Um den optimalen Sound der Surround-Anlage zu genießen, sollten Sie Ihre Sitzposition von der Wand in die Mitte des Raums verlegen. Die Centerbox steht frontal zum Hörer, am besten unter oder auf dem TV-Gerät. Der Abstand der Frontboxen sollte zwei bis vier Meter betragen. Alle Boxen müssen sichtbar und nicht verdeckt sein. Um Heimkino-Sound zu erhalten, stellen Sie die Boxen auf Ohrhöhe (zwischen 60 und 120 Zentimeter) und drehen diese auf 20 bis 40 Grad zum Hörer. Der Subwoofer darf nicht zu nahe an die Wand, sonst werden die Bässe zu wuchtig und stören das Klangbild. Einige Anlagen können übrigens mittels eines mitgelieferten Mikrofons ausgepegelt werden. Das Mikrofon wird dazu auf die Sitzposition gelegt, dann wird jede Box einzeln eingerichtet.

Heimkino einrichten Teil 3: der AV-Receiver

Wer sein Heimkino einrichtet, braucht eine Schaltzentrale, an der alles zusammenläuft – das ist üblicherweise der AV-Receiver. Er wird gewählt, wenn Sie sich für Bild und Ton entschieden haben. Ein AV-Receiver mit 5.1-Surround-Sound ist Standard. Wer will, kann sein Heimkino auch zum 7.2-System aufrüsten (was großartig, aber nicht ganz billig ist), wenn es sein AV-Receiver zulässt. Wird ein Blu-Ray-Player angeschlossen, sollte man darauf achten, dass der Receiver auch die neuen 3D-Video- und HD-Audioformate unterstützt.
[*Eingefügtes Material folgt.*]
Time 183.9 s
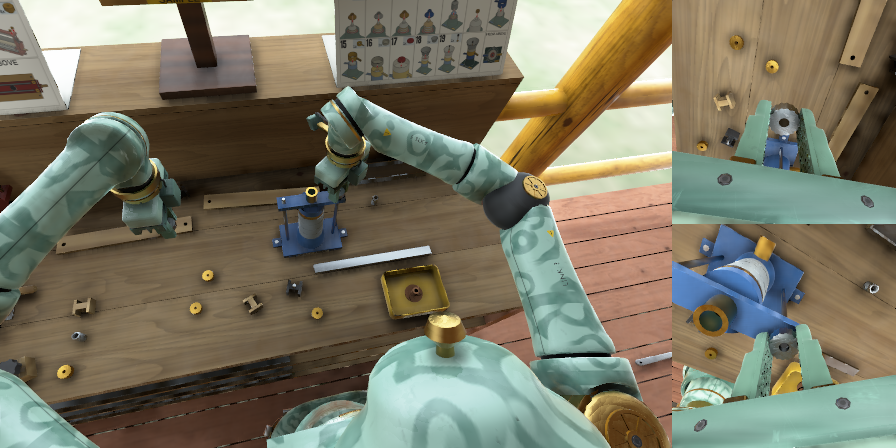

Ausreichend viele Anschlüsse sind ebenfalls wichtig, wenn man beispielsweise eine Videospielkonsole oder andere Bildquellen anschließen will.
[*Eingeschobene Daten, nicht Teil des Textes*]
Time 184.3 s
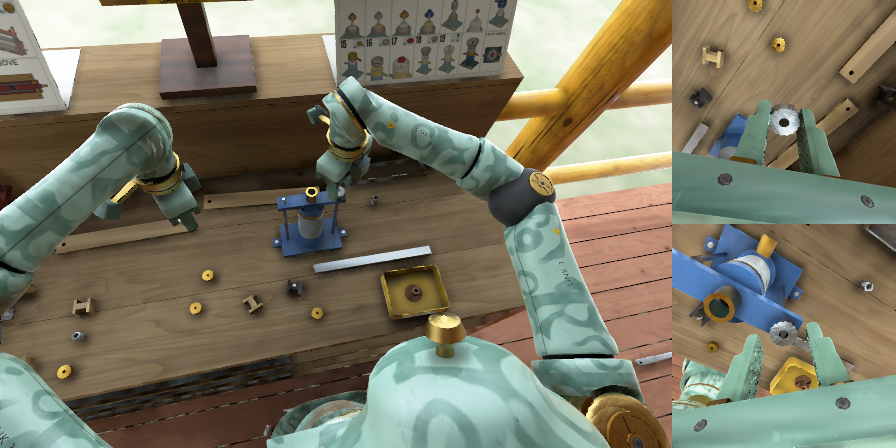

Außerdem sollten Sie überlegen, ob der Receiver ins heimische Netzwerk soll – per LAN oder WLAN kann man dann Musik über Rechner, Tablet, Internet oder die Audioanlage abspielen. Moderne Receiver bieten sogar die Möglichkeit, sich über Smartphone-Apps steuern zu lassen – oder über „Mobile High-Definition Link“ auch Musik und Filme vom Smartphone oder Tablet zu streamen.
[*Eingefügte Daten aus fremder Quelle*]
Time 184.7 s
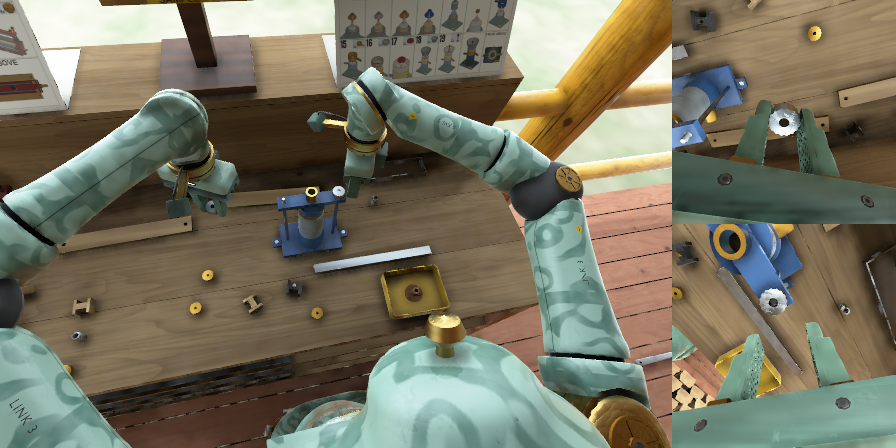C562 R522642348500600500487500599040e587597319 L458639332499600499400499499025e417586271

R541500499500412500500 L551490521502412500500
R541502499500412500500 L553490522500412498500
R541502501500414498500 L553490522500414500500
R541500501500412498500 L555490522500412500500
Heimkino einrichten Teil 4: Kabel, Sessel und Popcorn

Wenn Sie ein Heimkino einrichten, sollten Sie nicht an den Kabeln sparen. Wenn möglich, sollten alle Komponenten voll digital miteinander verbunden sein. Das heißt: Finger weg von SCART-Kabeln (veraltete Technologie) und dünnen analogen Kabeln. Stattdessen HDMI– und YUV-Anschlüsse nutzen. Auch der Ton sollte digital über HDMI oder SPDIF an die Anlage weitergegeben werden. Um Kinofeeling zu erzeugen, braucht man einen völlig abgedunkelten Raum – richtig? Nein, leider falsch, zumindest bei TV-Geräten. Denn bei völliger Dunkelheit können Fernseher nicht mehr ein richtiges Schwarz darstellen, sondern nur noch Grau. Wenn Sie aber eine Lichtquelle hinter dem Fernseher platzieren, schwächt sich der Kontrast ab, und Schwarz wird wieder Schwarz.

Bleiben nur noch zwei Dinge für den optimalen Filmgenuss. Wenn Sie Ihr Heimkino mit billigen Klappstühlen bestuhlen, macht das natürlich keinen Spaß. Gute Sofas (nicht zu weich) sind da sinnvoller. Und fürs Popcorn gibt’s erfreulicherweise Maschinen oder die Mikrowellen-Variante. Und nun: Vorhang auf, Film ab!

Checkliste zum Heimkino einrichten

  1. Das Bild: Beamer oder Fernseher?
  2. Der Ort: Wohnzimmer oder Extraraum?
  3. Das Publikum: Sofa, Sessel oder Stühle?
  4. Die Anlage: 5.1- oder 7.1-Surround-Sound?
  5. Der Klang: THX, DTS oder ProLogic? Die AV-Verbindung: HDMI, YUV oder SPDIF? Das Vergnügen: Bier, Cola & Popcorn parat?